Our findings indicate that secukinumab 150 mg provides significant and sustained improvement in signs and symptoms of nonradiographic axial SpA through 52 weeks. Safety was consistent with previous reports.

摘要

目的

报告评估司库奴单抗治疗活动性非放射学中轴型脊柱关节炎(SpA)的首个 III 期研究 PREVENT 的主要(1 年)结果。

方法

共 555 例患者随机(1:1:1)接受皮下司库奴单抗 150mg 加负荷剂量(负荷剂量[LD]组)、司库奴单抗 150mg 无负荷剂量(非负荷剂量[NL]组)或每周安慰剂,然后从第 4 周开始每 4 周 1 次。NL 组在第 1、2 和 3 周接受安慰剂以保持盲法。第 20 周后允许转换为开放标签司库奴单抗或标准治疗。该研究有 2 个独立的分析计划,符合欧盟和非美国(方案 A;第 16 周)和美国(方案 B;第 52 周)监管要求。

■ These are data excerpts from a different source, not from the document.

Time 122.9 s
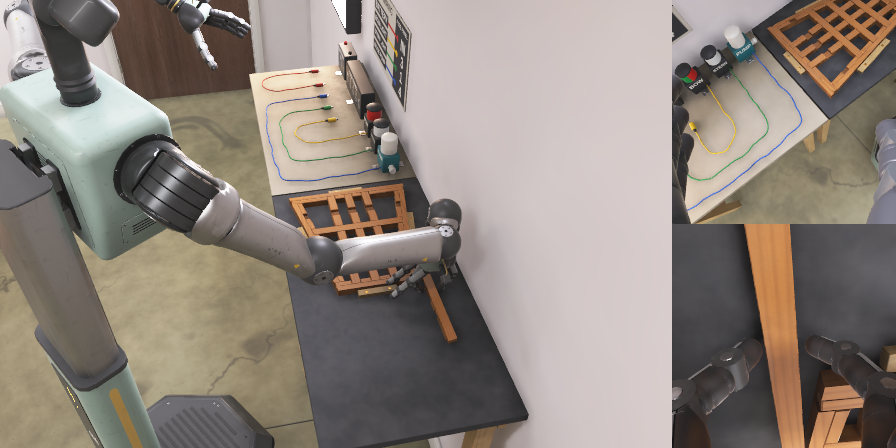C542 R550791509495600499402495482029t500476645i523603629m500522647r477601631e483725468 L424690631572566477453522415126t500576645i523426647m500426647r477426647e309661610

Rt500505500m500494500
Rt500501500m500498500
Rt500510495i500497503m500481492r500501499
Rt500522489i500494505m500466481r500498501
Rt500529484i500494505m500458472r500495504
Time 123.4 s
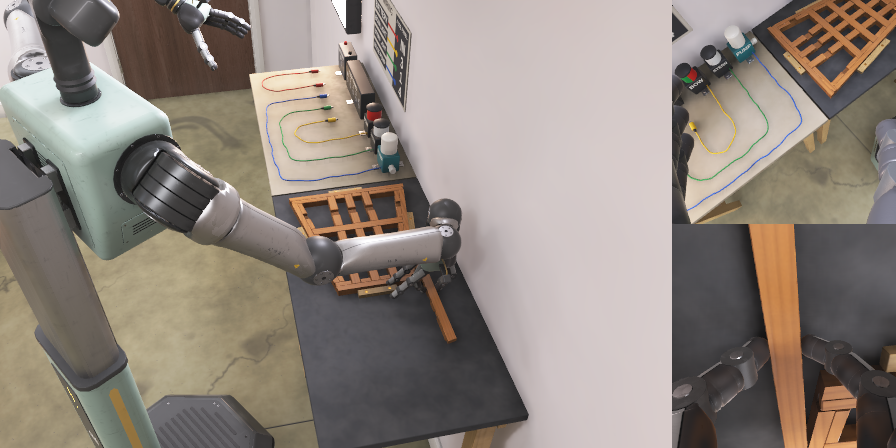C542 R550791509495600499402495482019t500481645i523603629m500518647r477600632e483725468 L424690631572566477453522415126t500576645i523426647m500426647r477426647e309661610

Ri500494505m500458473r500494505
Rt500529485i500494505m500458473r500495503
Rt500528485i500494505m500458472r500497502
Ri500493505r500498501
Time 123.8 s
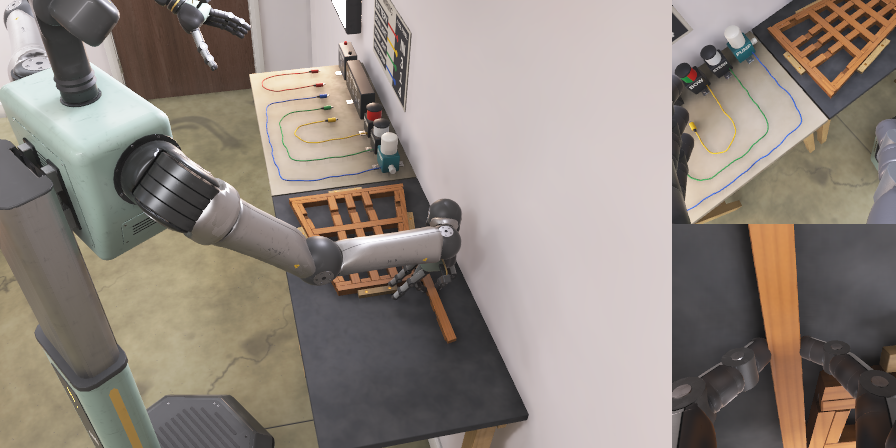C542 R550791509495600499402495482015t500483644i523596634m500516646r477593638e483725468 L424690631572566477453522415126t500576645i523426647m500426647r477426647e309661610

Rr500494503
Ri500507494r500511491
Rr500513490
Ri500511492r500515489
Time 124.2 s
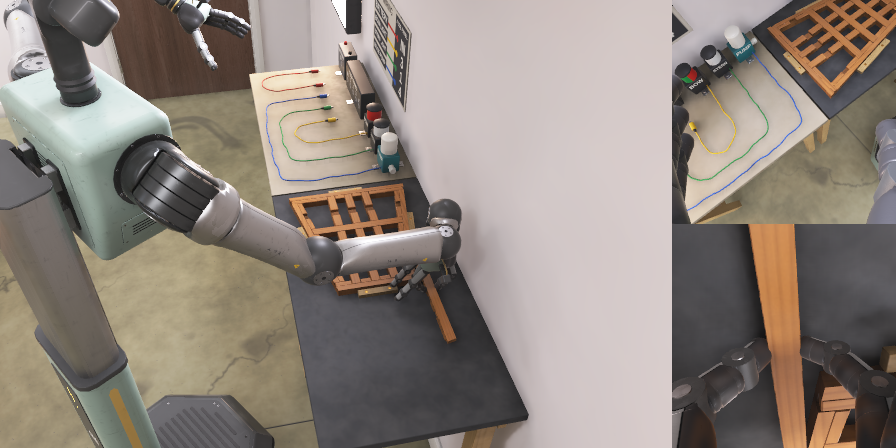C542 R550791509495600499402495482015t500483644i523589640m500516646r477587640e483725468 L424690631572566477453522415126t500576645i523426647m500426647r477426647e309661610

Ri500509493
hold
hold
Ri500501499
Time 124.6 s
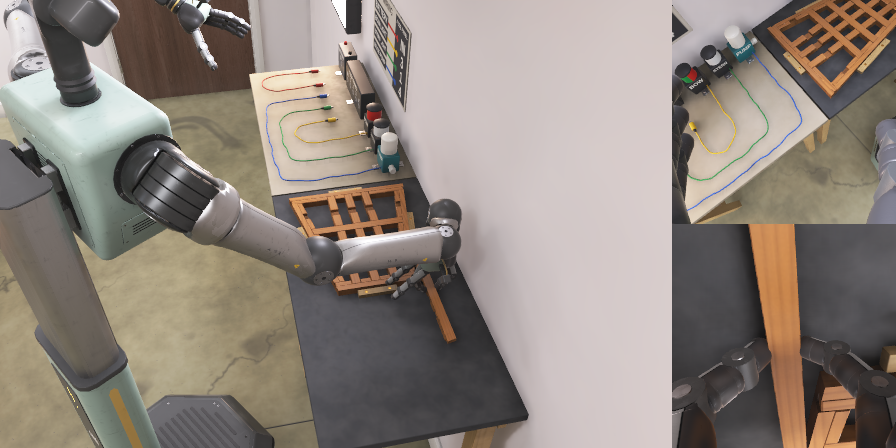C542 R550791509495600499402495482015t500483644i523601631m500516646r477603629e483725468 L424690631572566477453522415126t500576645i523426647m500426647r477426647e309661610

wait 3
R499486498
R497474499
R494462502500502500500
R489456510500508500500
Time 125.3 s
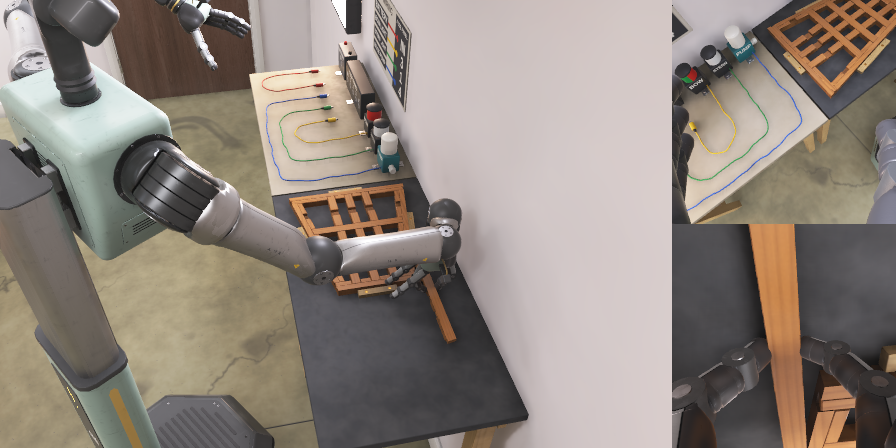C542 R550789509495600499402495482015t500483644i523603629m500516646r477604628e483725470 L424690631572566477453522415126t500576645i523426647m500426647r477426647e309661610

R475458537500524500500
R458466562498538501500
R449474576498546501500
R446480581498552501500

主要终点是在 TNF 抑制剂(TNFi)初治患者中,第 16 周(LD 组)和第 52 周(NL 组)时根据评估强直性脊柱炎国际协会(ASAS)标准达到 40%疾病活动改善。安全性分析包括接受至少 1 次研究治疗的所有患者。

结果

总体而言,481 例患者完成了 52 周的治疗,包括 LD 组 84.3%(156/185)、NL 组 89.7%(165/184)和安慰剂组 86.0%(160/186)。在第 20 周至 48 周期间,LD 组、NL 组和安慰剂组分别有 50.8%、47.3%和 64.0%的患者转换为开放标签或标准治疗。第 16 周时主要和所有次要终点均达到,LD 组第 16 周(41.5%)和 NL 组第 52 周(39.8%)TNFi 初治患者达到 ASAS40 的比例显著高于安慰剂组(第 16 周 29.2%和第 52 周 19.9%;均 P<0.05)。未报告新的安全性发现。

结论

我们的研究结果表明,司库奴单抗 150mg 可显著和持续改善非放射学中轴型 SpA 的体征和症状,持续 52 周。安全性与之前的报告一致。